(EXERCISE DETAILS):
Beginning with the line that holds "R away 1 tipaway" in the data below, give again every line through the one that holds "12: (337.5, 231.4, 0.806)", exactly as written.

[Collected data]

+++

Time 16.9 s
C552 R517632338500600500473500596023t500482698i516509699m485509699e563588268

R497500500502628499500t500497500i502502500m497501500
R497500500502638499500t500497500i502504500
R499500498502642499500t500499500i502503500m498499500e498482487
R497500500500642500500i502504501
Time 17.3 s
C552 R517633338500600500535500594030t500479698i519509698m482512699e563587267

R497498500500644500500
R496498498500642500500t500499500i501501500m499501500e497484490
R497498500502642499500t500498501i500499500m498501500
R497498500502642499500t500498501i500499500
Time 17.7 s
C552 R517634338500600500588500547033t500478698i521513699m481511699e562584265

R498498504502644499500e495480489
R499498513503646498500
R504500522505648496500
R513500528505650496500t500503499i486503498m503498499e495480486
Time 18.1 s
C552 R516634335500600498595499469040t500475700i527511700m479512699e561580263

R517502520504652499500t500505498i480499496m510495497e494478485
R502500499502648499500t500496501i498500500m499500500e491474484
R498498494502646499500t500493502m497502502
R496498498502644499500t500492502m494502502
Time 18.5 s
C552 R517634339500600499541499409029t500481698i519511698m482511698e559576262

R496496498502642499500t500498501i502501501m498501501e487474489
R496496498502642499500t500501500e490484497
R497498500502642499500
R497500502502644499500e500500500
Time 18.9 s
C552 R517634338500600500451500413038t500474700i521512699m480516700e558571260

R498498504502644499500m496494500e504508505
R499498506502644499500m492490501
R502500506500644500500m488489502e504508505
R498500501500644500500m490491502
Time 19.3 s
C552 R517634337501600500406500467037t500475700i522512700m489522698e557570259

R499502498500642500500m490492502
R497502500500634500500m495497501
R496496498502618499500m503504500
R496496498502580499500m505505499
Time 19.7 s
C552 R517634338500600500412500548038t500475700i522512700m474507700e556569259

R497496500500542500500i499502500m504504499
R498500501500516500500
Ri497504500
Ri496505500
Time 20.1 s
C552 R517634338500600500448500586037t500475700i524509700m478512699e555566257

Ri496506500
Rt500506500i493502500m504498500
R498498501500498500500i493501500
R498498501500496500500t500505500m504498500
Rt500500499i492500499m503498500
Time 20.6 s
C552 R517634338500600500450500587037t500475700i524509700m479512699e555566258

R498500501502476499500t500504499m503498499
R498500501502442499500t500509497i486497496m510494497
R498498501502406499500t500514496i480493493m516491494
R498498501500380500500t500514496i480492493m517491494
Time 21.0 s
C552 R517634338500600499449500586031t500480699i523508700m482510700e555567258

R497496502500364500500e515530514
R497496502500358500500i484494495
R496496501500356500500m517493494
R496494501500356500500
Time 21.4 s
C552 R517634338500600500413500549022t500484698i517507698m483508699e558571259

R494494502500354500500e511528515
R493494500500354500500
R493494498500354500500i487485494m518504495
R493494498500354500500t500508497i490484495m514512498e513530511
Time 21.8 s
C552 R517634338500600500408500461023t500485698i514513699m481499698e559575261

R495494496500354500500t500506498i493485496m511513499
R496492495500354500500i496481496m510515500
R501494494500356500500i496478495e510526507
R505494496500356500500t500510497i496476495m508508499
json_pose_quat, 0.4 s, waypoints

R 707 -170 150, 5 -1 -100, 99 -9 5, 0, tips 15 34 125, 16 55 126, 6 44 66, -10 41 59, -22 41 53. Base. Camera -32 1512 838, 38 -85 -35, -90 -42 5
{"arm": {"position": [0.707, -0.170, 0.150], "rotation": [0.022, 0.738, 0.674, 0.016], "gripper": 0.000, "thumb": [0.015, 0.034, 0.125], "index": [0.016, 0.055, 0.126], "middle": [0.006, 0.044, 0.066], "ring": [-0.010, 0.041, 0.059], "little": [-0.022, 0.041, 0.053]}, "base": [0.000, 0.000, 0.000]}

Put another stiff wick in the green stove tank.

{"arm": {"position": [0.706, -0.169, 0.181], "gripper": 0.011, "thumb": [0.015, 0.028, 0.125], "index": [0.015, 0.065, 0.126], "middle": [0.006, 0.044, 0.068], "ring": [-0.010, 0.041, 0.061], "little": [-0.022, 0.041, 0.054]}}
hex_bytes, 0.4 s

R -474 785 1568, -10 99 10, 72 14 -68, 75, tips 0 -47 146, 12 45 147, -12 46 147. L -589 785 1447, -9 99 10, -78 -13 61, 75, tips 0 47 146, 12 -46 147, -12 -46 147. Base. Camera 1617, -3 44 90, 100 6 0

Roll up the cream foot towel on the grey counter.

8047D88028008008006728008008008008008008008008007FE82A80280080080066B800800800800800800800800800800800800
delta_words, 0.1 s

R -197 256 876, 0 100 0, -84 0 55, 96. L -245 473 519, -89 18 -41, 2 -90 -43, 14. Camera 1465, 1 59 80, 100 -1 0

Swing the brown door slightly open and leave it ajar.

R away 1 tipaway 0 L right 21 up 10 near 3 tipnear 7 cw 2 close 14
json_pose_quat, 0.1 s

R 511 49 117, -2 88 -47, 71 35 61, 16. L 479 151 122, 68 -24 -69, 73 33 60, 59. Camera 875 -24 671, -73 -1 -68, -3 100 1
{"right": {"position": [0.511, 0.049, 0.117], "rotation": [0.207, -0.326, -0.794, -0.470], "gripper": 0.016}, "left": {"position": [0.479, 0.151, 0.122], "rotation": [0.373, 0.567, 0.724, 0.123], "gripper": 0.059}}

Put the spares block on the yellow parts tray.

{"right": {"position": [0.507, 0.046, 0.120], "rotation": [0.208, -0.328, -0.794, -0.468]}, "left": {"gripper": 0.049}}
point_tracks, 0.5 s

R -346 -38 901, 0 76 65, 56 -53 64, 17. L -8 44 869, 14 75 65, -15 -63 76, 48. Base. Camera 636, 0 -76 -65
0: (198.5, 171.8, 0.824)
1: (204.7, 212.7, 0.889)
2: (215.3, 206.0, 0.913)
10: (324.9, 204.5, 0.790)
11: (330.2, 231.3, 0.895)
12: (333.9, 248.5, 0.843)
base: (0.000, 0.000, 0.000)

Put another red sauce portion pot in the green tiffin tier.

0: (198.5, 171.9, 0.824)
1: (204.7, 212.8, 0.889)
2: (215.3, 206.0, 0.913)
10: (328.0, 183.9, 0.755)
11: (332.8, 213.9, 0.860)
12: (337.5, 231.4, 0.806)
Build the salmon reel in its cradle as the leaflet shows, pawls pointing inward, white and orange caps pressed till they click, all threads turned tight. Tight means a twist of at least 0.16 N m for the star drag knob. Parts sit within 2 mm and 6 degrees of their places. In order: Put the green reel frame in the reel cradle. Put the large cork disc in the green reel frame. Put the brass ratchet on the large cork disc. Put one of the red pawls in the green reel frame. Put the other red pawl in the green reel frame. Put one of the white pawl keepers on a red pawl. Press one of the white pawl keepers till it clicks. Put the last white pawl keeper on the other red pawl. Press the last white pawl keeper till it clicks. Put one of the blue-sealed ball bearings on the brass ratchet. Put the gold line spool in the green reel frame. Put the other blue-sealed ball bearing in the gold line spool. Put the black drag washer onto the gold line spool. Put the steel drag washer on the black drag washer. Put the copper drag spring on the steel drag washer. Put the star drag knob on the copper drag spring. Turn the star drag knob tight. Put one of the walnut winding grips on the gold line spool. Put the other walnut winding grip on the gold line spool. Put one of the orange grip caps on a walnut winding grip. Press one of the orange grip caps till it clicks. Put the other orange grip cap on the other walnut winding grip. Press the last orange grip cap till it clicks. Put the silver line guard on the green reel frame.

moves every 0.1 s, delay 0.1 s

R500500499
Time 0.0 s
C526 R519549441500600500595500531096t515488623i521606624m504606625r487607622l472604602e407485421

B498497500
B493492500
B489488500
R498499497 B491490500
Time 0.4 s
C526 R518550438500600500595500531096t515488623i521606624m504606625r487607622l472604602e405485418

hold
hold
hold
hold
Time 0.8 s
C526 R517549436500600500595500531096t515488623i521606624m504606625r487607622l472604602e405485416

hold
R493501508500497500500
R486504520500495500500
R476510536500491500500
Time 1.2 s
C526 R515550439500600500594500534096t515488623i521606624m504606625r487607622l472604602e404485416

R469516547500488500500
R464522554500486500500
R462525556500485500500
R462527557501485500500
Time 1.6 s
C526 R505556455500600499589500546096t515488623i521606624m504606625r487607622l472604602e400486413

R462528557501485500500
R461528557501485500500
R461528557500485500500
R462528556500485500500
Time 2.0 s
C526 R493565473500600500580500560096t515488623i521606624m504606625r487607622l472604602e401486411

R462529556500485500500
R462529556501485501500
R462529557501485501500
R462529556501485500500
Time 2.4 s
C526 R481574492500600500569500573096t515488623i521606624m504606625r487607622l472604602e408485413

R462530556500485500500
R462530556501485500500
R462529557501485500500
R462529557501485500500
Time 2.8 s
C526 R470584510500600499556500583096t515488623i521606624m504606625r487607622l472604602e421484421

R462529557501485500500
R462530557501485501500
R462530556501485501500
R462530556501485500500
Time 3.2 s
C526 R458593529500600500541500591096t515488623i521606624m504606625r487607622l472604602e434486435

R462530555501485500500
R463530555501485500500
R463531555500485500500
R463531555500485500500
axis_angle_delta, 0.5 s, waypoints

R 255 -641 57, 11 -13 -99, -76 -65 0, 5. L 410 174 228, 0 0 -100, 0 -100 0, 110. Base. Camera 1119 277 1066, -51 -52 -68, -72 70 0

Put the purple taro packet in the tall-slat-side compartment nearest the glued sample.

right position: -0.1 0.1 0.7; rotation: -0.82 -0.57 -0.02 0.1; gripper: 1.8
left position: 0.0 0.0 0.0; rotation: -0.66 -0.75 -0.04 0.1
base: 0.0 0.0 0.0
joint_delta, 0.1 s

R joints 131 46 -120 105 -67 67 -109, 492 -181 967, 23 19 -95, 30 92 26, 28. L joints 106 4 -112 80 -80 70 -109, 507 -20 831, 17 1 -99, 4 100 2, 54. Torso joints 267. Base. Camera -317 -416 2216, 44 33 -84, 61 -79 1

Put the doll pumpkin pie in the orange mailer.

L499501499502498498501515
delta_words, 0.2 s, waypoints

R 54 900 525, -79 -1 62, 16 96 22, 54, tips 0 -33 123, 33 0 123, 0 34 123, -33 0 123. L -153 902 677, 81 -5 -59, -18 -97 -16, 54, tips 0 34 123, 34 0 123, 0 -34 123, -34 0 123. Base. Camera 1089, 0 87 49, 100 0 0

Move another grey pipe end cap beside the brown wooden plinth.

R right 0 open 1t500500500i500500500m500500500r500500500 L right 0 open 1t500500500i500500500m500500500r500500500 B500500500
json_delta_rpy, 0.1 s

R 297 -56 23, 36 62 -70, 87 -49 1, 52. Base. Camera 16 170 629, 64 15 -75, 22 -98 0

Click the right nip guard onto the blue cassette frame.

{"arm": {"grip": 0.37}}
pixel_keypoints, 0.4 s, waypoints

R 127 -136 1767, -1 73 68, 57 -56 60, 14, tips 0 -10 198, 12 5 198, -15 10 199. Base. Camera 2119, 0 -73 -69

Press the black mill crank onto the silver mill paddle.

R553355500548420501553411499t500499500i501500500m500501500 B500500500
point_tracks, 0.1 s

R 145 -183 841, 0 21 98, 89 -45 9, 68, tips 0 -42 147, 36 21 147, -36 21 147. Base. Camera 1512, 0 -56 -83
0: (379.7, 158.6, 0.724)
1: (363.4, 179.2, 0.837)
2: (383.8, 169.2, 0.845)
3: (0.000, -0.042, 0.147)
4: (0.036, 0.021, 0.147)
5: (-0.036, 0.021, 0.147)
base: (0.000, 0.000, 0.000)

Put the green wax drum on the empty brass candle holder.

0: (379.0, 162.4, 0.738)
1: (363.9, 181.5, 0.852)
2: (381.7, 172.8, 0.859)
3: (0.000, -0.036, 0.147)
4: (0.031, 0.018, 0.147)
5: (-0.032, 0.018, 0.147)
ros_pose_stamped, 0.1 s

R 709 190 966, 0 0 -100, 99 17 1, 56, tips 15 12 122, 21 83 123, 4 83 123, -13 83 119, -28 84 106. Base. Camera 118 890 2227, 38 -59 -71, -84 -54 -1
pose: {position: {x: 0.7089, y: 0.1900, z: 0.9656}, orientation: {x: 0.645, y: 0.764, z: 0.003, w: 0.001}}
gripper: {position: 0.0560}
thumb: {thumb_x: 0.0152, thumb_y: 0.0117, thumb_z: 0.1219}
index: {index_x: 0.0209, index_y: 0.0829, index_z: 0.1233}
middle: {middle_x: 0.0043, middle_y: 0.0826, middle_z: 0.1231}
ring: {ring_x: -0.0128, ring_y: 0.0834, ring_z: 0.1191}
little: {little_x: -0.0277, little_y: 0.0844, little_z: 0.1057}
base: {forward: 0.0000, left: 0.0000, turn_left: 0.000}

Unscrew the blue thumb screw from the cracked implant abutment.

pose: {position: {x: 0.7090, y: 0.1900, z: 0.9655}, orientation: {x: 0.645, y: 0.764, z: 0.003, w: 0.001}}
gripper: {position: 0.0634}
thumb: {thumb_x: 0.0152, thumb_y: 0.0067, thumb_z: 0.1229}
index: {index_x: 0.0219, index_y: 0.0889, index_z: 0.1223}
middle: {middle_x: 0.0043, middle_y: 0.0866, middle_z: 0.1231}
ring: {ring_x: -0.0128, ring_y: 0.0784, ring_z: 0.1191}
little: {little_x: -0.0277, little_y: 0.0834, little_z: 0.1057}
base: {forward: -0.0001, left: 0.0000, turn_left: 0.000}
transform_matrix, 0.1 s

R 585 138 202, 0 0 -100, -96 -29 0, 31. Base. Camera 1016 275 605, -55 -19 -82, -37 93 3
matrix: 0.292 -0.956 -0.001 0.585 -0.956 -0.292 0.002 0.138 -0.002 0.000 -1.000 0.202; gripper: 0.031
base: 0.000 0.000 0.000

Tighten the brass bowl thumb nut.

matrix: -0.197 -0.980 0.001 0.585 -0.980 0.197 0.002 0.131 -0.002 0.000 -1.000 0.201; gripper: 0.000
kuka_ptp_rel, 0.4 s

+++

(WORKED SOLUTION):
R away 1 tipaway 0 L right 21 up 10 near 3 tipnear 7 cw 2 close 14
json_pose_quat, 0.1 s

R 511 49 117, -2 88 -47, 71 35 61, 16. L 479 151 122, 68 -24 -69, 73 33 60, 59. Camera 875 -24 671, -73 -1 -68, -3 100 1
{"right": {"position": [0.511, 0.049, 0.117], "rotation": [0.207, -0.326, -0.794, -0.470], "gripper": 0.016}, "left": {"position": [0.479, 0.151, 0.122], "rotation": [0.373, 0.567, 0.724, 0.123], "gripper": 0.059}}

Put the spares block on the yellow parts tray.

{"right": {"position": [0.507, 0.046, 0.120], "rotation": [0.208, -0.328, -0.794, -0.468]}, "left": {"gripper": 0.049}}
point_tracks, 0.5 s

R -346 -38 901, 0 76 65, 56 -53 64, 17. L -8 44 869, 14 75 65, -15 -63 76, 48. Base. Camera 636, 0 -76 -65
0: (198.5, 171.8, 0.824)
1: (204.7, 212.7, 0.889)
2: (215.3, 206.0, 0.913)
10: (324.9, 204.5, 0.790)
11: (330.2, 231.3, 0.895)
12: (333.9, 248.5, 0.843)
base: (0.000, 0.000, 0.000)

Put another red sauce portion pot in the green tiffin tier.

0: (198.5, 171.9, 0.824)
1: (204.7, 212.8, 0.889)
2: (215.3, 206.0, 0.913)
10: (328.0, 183.9, 0.755)
11: (332.8, 213.9, 0.860)
12: (337.5, 231.4, 0.806)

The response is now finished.